STATIONS OF THE CROSS
It was in the 1980's, and someone requested a favour of me, which I could not refuse. I made no money from it, though I hope that the writer did, for his church. A Catholic priest whom I'd known for many years asked if I'd do some sketches of 'The Stations of the Cross', so that he could make a pamphlet for his parishioners, for Lenten meditations. These were drawings which pictured Christ in the week before His suffering and death - and in His Resurrection. Of course, I can't 'dream up' scenes, as I've said; so I asked my children to pose, with all sorts of drapery, as I took photos; and I juggled the figures to suggest groups of Apostles or Holy Women, and did a series of drawings. It was very pedestrian, but my friend was pleased with it; and when I produced some monochrome water-colours of the same scenes, at his request, the following year, I learned that Collins the publishers were willing to make a booklet of my illustrations, with the priest's written meditations.
I was glad to hear that it had helped his parishioners; but once again, I realised that I prefer not to work to commission, even though I want to be helpful. So I decided not to do any more illustrations, but to do only what really fascinated me. Life was hectic enough, without doing work that I thought was not particularly good, and not strictly necessary.
26. "In the late 1980's your style changed a lot, and you began doing more religious work. Can you tell me why this change came about?"
DECLINING STRENGTH
A great change came about in my painting, in the late 1980s, for a simple reason. I was ill and rather weak, and found it difficult to sit up for long. In total, it used to take me about eighteen hours to paint one of the detailed flower-paintings I'd produced for a few years. The quality of my work diminished, simple because of the physical demands of that sort of work. And since I could not offer anyone second-best, I deliberately decided to stop painting flowers and still-lifes and therefore to stop sending such work to exhibitions. But since the sharing of beauty with others, through paint, was important to me I also decided to try something new.

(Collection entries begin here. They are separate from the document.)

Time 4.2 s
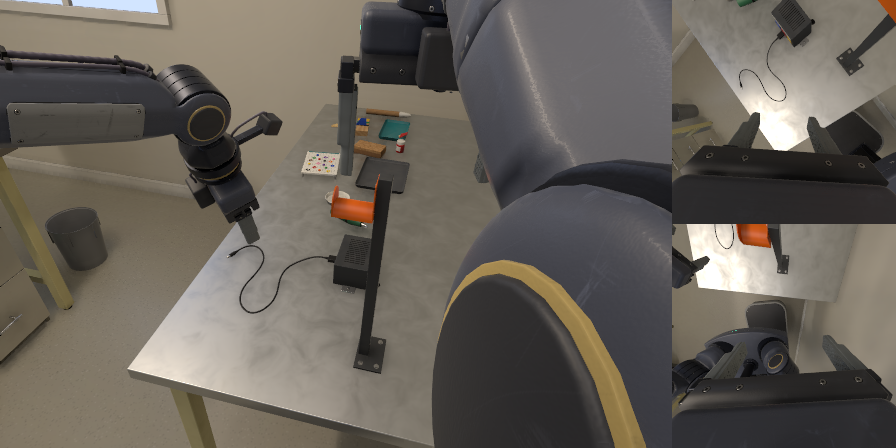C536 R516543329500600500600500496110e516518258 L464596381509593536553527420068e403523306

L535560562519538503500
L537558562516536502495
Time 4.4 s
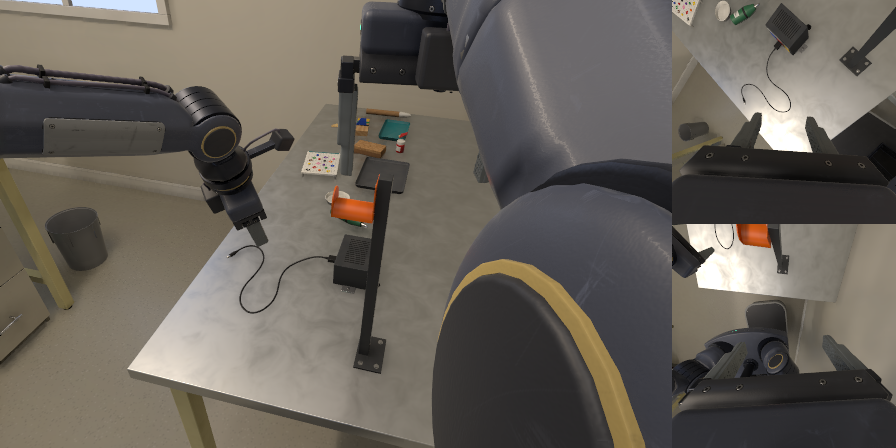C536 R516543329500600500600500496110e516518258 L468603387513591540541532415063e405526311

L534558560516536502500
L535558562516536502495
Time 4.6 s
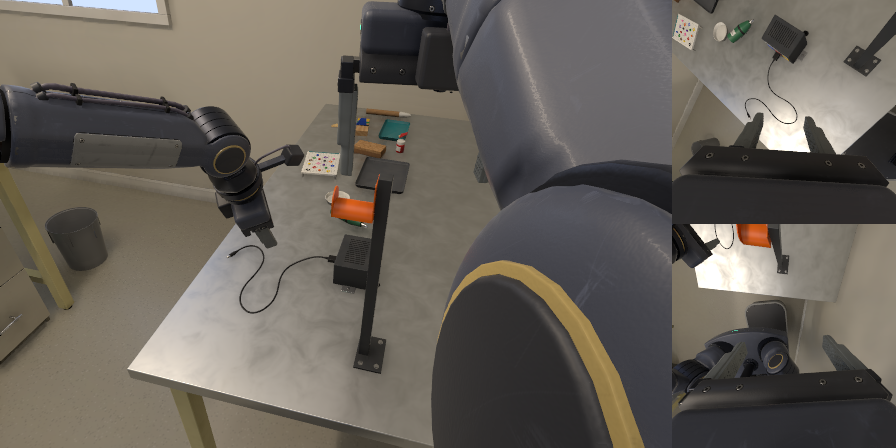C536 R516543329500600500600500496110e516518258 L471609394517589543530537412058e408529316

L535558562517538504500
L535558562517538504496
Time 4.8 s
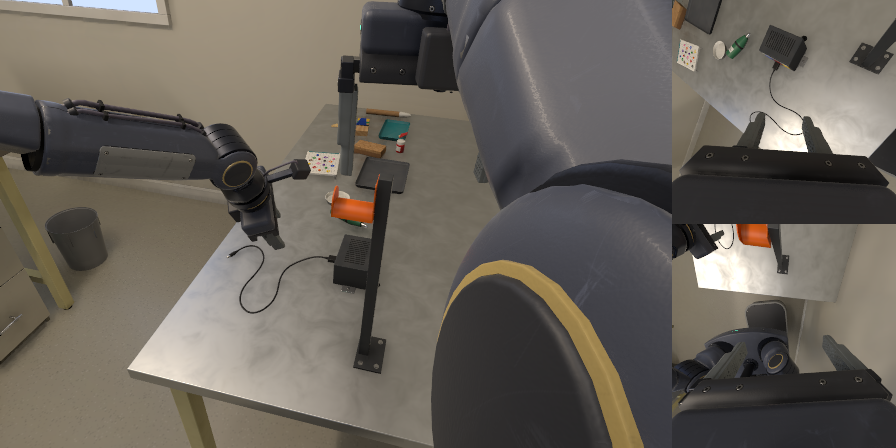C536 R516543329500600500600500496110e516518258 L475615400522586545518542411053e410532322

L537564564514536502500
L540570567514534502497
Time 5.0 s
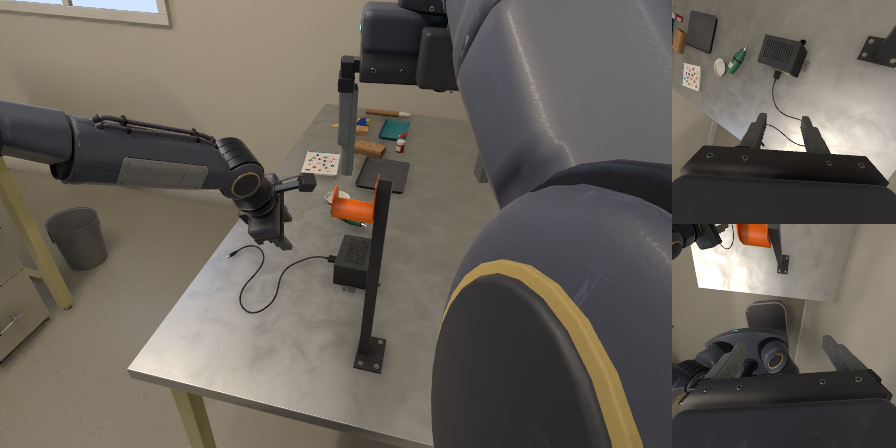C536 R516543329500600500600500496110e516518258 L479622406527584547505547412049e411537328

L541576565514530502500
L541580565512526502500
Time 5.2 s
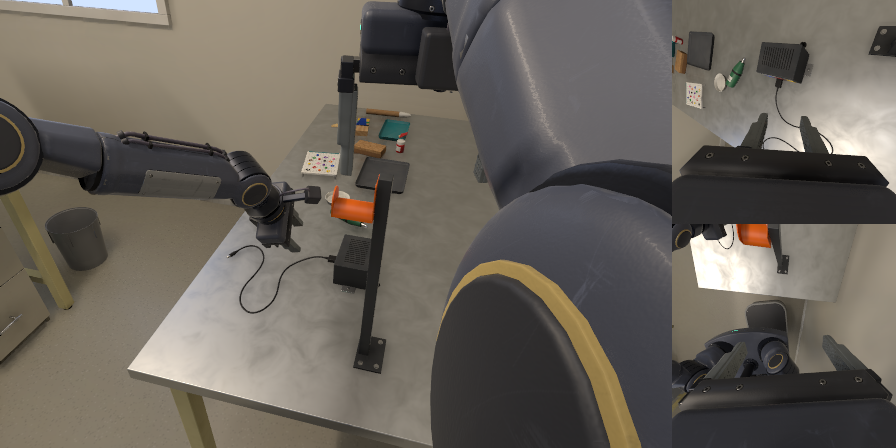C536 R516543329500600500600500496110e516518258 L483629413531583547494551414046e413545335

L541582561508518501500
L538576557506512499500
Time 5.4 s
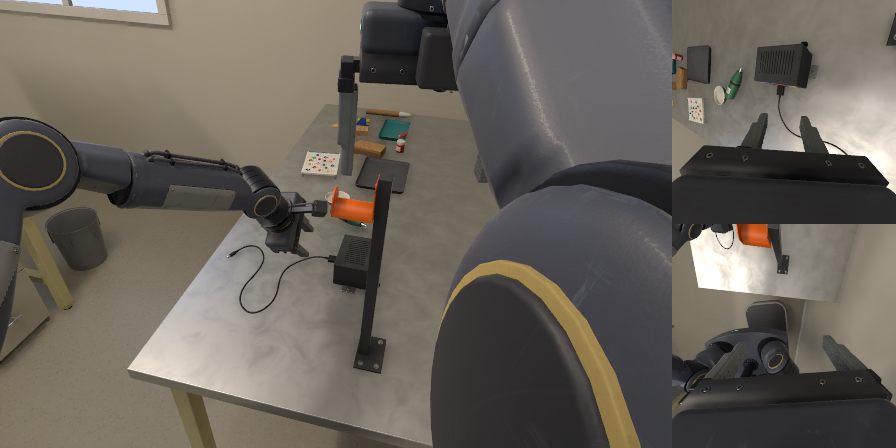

Remembering my old art-master's slogan - "Use a big brush!"- I hoped that if I returned to oil paints, using large brushes that could cover the canvas quickly, I wouldn't become so tired. Of course, I couldn't do flowers in that way. Some painters had managed to do so, but it didn't attract me; so I had to think of another subject for my experiment. My free time was still limited; so I was not prepared to spend my time on subjects which were simply frivolous or silly. That's why I thought carefully about what was most important in my life, besides God, and the family; and I hit upon the subject of prayer. Was it possible, I asked myself, just to 'put down' in oils what I knew of prayer?
THINKING ABOUT PRAYER
At that moment I was thinking solely of what those of us who pray describe as the 'light' and 'darkness' of prayer. I knew from experience that if we approach God in imageless adoration, in sorrow for sin, combined with gratitude for His love and for all His gifts, He leads us on a spiritual journey closer towards Himself. It is true that, in one sense, He is already close, holding everyone in existence; yet He is especially close to those in Whom He dwells by Baptism; and there are times when He is experienced almost as a light at the end of a tunnel of loneliness, in the soul. It was that light that I decided to paint, with large brushes, using yellows and dark blues, in what was, temporarily, an abstract painting.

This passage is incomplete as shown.